Differential encoding subtracts the date and 9:30am hour from each date-time. The internal representation of each time becomes smaller. The list of 12-byte NaiveDateTimes are converted to a list of 4-byte u32s. One 32-bit integer stores the date part, and other 32-bit integers store milliseconds from the start of the day.

Converting NaiveDateTimes to u32s

Figure 9. A list of 12-byte NaiveDateTimes compressed to a list of u32s using differential encoding.

Segmenting a list of u32s into blocks

The list of u32s is then segmented into blocks to support SIMD instructions. Each block has 256 elements. And the last block may have a variable length, depending on the data.

Segementing blocks

Figure 10. A list of u32s, represented as milliseconds, are segmented into blocks of 256 elements. The last block may have a variable number of elements.

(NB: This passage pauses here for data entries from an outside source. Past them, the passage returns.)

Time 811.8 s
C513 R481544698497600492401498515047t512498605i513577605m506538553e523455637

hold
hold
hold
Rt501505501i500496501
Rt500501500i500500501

Differential encoding a block with SIMD

Applying another round of differential encoding at the block level improves compression size. The additional step is reasonable with SIMD processing being fast.

A SIMD instruction subtracts one list from another. Each list has eight unsigned integers. The first list of eight integers is subtracted from consecutive lists within the block. The first list of integers is stored uncompressed. Remaining delta values are stored.

Differential encoding with SIMD

Figure 11. Subtracting two lists of unsigned integers with a SIMD instruction. Unsigned integers are represented as milliseconds. Elements are subtracted at corresponding indexes.

While the milliseconds are sequential, they can be randomly distributed. Notice that the differences are not sequential.

Binary packing a block with SIMD

The differential encodings within a block is scanned for a maximum. The maximum is set as the box size for all values in the block. A list of unsigned integers are bit-shifted with SIMD instructions.

Binary packing with SIMD

Figure 12. Moving bits into smaller boxes with SIMD bit-shifting.

A single box size per block supports SIMDs ability to do one thing on many pieces of data. The box size varies from block-to-block for to improve compression size whlie allowing decompression speed.

Variable integer compression

Any variable length block at the end of the list is compressed using varint. A variable length list may or may not exist, depending on the data. The varint compression doesn't use SIMD.

Organizing compressed bytes

The binary packed bytes representing a day are appended to the end of a buffer with previous days. Various bookkeeping variables track the total number of days, the byte index of each day, and other items.

Three-character naming

tms uses three and four character identifiers for modules (mcr, tms), structs (TmeMli, Itm, BlkItr), and functions (gen_blk, u32_pck, u32x256_unp).

It's a style with a logic.

It fits well in the mind, once adjusted to. It composes larger concepts with less cognitive overload for human parsing and reasoning. It's a style seen in C, assembly, and Rust.

It's a compressed word form that can be expanded, if more detailed explanation is needed. It allows for the accumulation and juggling of many parts more quickly and succintly.

When I read gen_blk, internally I'm translating and understand it means "Generate Block". Some writers choose generate_block. Equally valid. The style also depends on the type of engineering and audience. For a low-level Rust library using SIMD and bit-shifting, three-character naming is helpful.

Figure style and tool

Figures were created with the Material 3 visual design system, Figma, and M3 design kit.